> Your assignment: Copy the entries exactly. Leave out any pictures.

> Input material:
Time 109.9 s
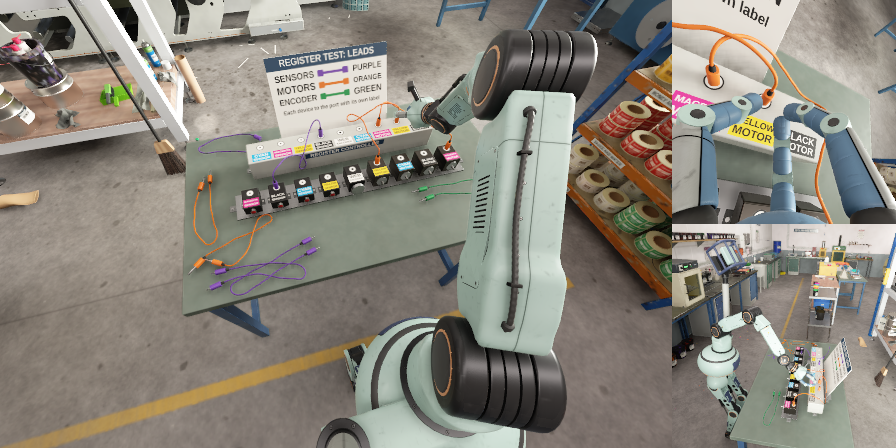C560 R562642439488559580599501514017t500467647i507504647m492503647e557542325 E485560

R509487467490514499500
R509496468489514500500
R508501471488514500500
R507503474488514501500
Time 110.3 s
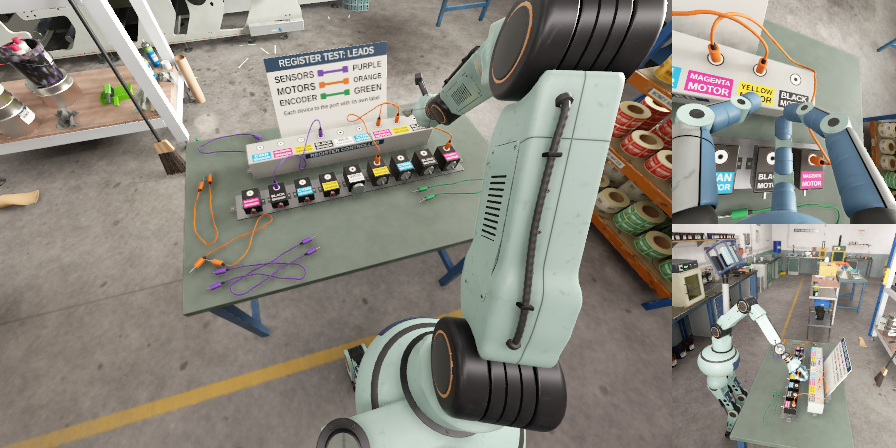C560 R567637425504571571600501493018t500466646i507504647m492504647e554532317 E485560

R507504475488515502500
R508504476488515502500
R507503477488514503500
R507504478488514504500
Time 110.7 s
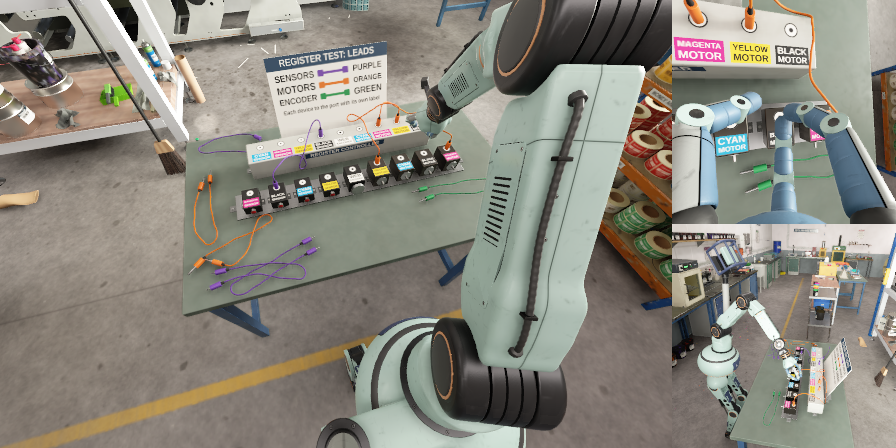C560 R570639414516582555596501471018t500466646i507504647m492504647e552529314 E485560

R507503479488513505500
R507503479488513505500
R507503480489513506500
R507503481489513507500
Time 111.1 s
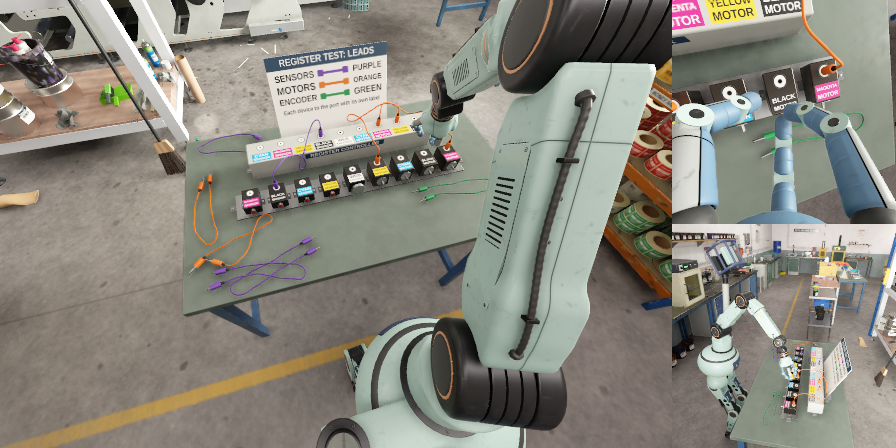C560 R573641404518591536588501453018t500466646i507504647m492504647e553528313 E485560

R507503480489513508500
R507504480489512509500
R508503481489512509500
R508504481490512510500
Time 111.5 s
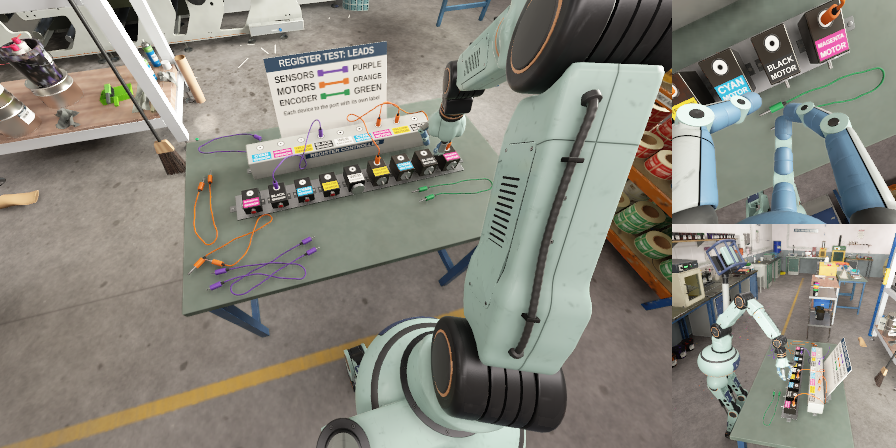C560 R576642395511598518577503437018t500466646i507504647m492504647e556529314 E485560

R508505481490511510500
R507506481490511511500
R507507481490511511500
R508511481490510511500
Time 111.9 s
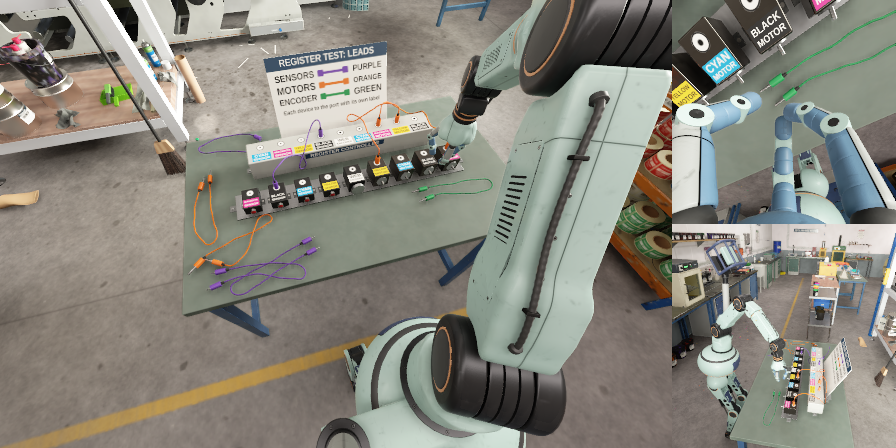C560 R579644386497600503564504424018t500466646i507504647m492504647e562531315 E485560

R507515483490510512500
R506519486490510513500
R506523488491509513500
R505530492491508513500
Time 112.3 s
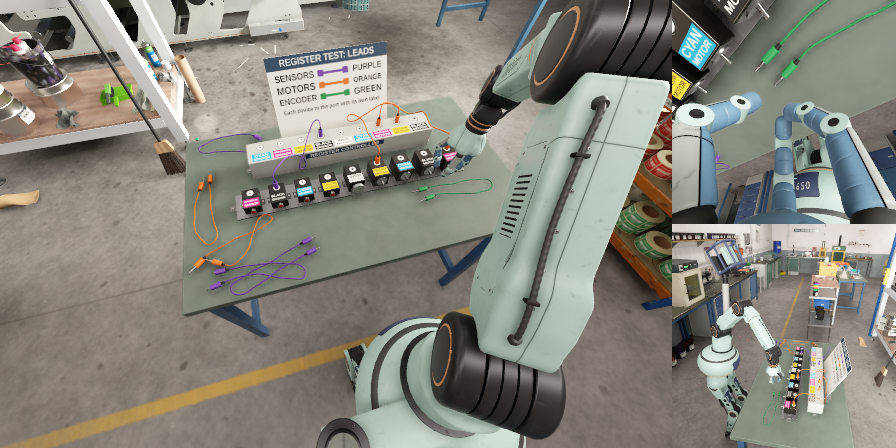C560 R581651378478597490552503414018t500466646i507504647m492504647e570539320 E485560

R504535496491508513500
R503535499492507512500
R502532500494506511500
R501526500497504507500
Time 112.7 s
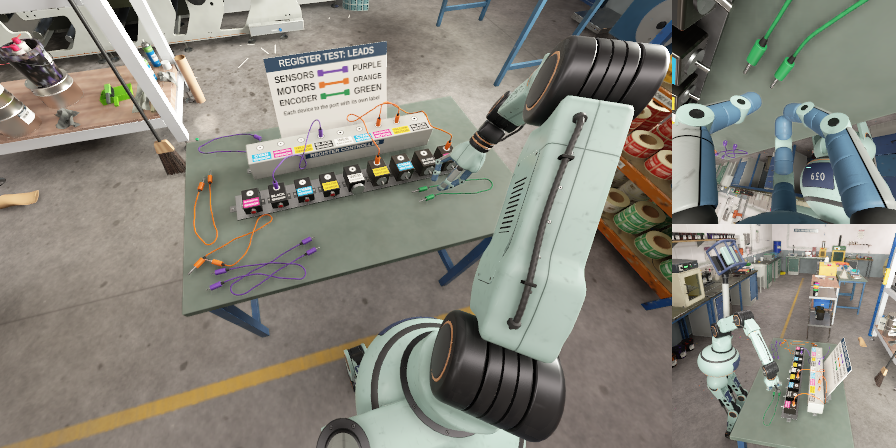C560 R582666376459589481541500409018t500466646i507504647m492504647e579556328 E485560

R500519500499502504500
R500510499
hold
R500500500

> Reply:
Time 109.9 s
C560 R562642439488559580599501514017t500467647i507504647m492503647e557542325 E485560

R509487467490514499500
R509496468489514500500
R508501471488514500500
R507503474488514501500
Time 110.3 s
C560 R567637425504571571600501493018t500466646i507504647m492504647e554532317 E485560

R507504475488515502500
R508504476488515502500
R507503477488514503500
R507504478488514504500
Time 110.7 s
C560 R570639414516582555596501471018t500466646i507504647m492504647e552529314 E485560

R507503479488513505500
R507503479488513505500
R507503480489513506500
R507503481489513507500
Time 111.1 s
C560 R573641404518591536588501453018t500466646i507504647m492504647e553528313 E485560

R507503480489513508500
R507504480489512509500
R508503481489512509500
R508504481490512510500
Time 111.5 s
C560 R576642395511598518577503437018t500466646i507504647m492504647e556529314 E485560

R508505481490511510500
R507506481490511511500
R507507481490511511500
R508511481490510511500
Time 111.9 s
C560 R579644386497600503564504424018t500466646i507504647m492504647e562531315 E485560

R507515483490510512500
R506519486490510513500
R506523488491509513500
R505530492491508513500
Time 112.3 s
C560 R581651378478597490552503414018t500466646i507504647m492504647e570539320 E485560

R504535496491508513500
R503535499492507512500
R502532500494506511500
R501526500497504507500
Time 112.7 s
C560 R582666376459589481541500409018t500466646i507504647m492504647e579556328 E485560

R500519500499502504500
R500510499
hold
R500500500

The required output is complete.